Wat had ze toen ook alweer gedacht? O ja, ze had geprobeerd hem te overtuigen van
het feit dat zij de ware voor hem was, ze had hem willen vasthouden, willen
terugtrekken. Tevergeefs. Hij was niet teruggekomen. Het had haar alle energie
van haar leven gekost.
En nu was het dan weer zover. "Ga maar", zei ze ditmaal. "Ach, we hebben het toch
best tof gehad samen?", besloot hij. "Ja", antwoordde zei, en wist, dat hij nooit
zou begrijpen wat zij voelde, dat geen lied meer toereikend was.

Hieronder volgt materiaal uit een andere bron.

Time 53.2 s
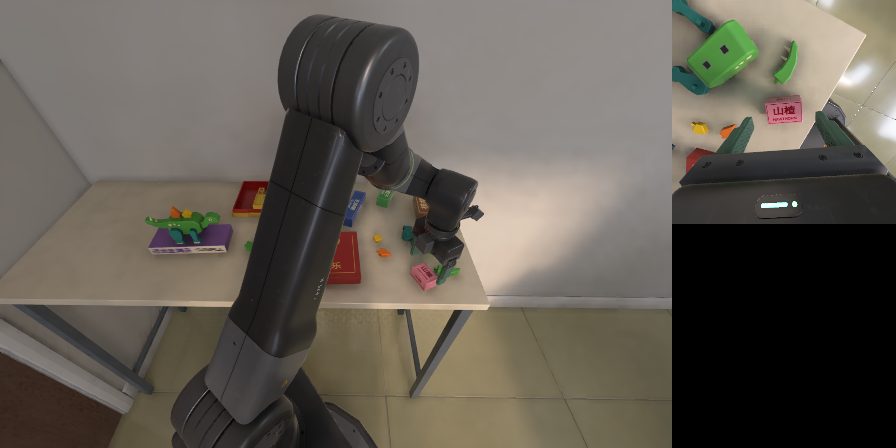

Een paar dagen later sloegen twee mannen in Parijs de krant open. "La Dali est
morte", stond er groot. De jongeman, die op zijn kamer zat, slikte. Hij draaide
zich om naar zijn vriendin, zij vroeg "Wat is er?", hij zei "Niets", en leefde verder.
De oude man, hij was net iets jonger dan zij, las en slikte eveneens. "Wat is er?",
vroeg zijn vrouw, en hij antwoordde "Niets." 's Avonds pakte hij met trillende
handen de goed verstopte brief uit de kast, die hij jaren geleden had geschreven,
en nooit had durven versturen. "Chere Dali, ", las hij, terwijl er een traan viel
op het papier.
Zonder verder te lezen propte hij de brief terug.